View larger version (33K): [in a new window]   Fig. 4. Discrimination between wild-type Runx2 and NMTS mutants on the basis of domain size, packing, and spatial randomness. To understand the subnuclear organization of the wild-type Runx protein and the five mutants, we analyzed factors scores, which reflect the sum of standardized subnuclear organization parameters multiplied by respective factor loadings. Factor scores assign a value to each of the unobservable factors (factor A: domain size properties, factor B: domain packing, and factor C: domain spatial randomness). Using the data acquired from the 330 nuclear image sections, we computed factor scores for wild-type and each of the mutants and analyzed star-plots of these scores on three axes (see supplementary material). The center of the star-plot has a value of -0.5, the end of each axis has a value of 0.5, and the mid-point on each axis is zero; these values are in standardized units. The three mean factor scores for each protein define the points of a filled triangle that has been drawn to illustrate the similarities and differences among each of the proteins. Based upon the shape of each of the filled triangles, we can discriminate two groups of domain organizations: one comprised of the wild-type Runx2 protein along with the Y407A and R398A mutants and a second group containing Y433A, Y428A, and the functionally compromised Runx2-C mutant. Differences in the shape of the triangles highlight the selective alterations in subnuclear organization as a consequence of NMTS mutations.

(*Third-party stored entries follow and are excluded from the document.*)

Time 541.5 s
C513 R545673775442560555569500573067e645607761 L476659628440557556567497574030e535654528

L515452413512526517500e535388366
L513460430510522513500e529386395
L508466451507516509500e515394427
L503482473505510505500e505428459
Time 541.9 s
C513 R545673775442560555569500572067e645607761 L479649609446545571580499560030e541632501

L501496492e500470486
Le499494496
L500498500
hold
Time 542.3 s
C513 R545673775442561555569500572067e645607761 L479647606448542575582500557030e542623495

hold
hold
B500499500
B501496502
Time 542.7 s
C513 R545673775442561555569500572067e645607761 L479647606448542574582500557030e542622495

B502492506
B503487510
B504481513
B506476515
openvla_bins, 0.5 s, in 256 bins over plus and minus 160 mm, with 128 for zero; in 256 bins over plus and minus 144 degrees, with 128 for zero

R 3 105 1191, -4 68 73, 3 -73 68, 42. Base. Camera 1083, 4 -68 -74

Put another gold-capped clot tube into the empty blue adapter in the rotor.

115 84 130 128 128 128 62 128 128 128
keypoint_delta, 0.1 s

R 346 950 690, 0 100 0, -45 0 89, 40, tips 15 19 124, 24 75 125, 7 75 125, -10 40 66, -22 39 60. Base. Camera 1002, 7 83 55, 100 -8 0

View larger version (67K): [in a new window]   Fig. 5. The subnuclear organization of Runx domains is linked with subnuclear targeting, biological function and disease. In order to determine the extent to which the subnuclear organization of each mutant differs from wild-type we performed hierarchical cluster analysis using the Euclidean distance matrix and complete linkage. Cluster organization is illustrated using a dendrogram. Subnuclear organization data is presented in a compressed form with a color map as described in Fig. 3. As shown, there are two main clusters: one including wild-type and one including the Runx2-C protein, which does not contain the NMTS. We find a clear parallel between this cluster analysis and our factor analysis, particularly with respect to the clustering of Runx2-C with Y433A and Y428A. This parallel lends strength to the observed clusters. Shown at the bottom is a symbolic representation of the extent to which each protein associates with the nuclear matrix as determined by biochemical fractionation and western blot analysis, i.e. ranging from `+++' (associated) for wild-type to `-' (no association for Runx2-C) (Zaidi et al., 2001; Choi et al., 2001) (our unpublished observations). We find a correlation between subnuclear organization and nuclear matrix association. The schematic below indicates whether a protein will promote differentiation or is involved in disease (i.e. cleidocranial dysplasia) [yes, no, or not determined (ND)].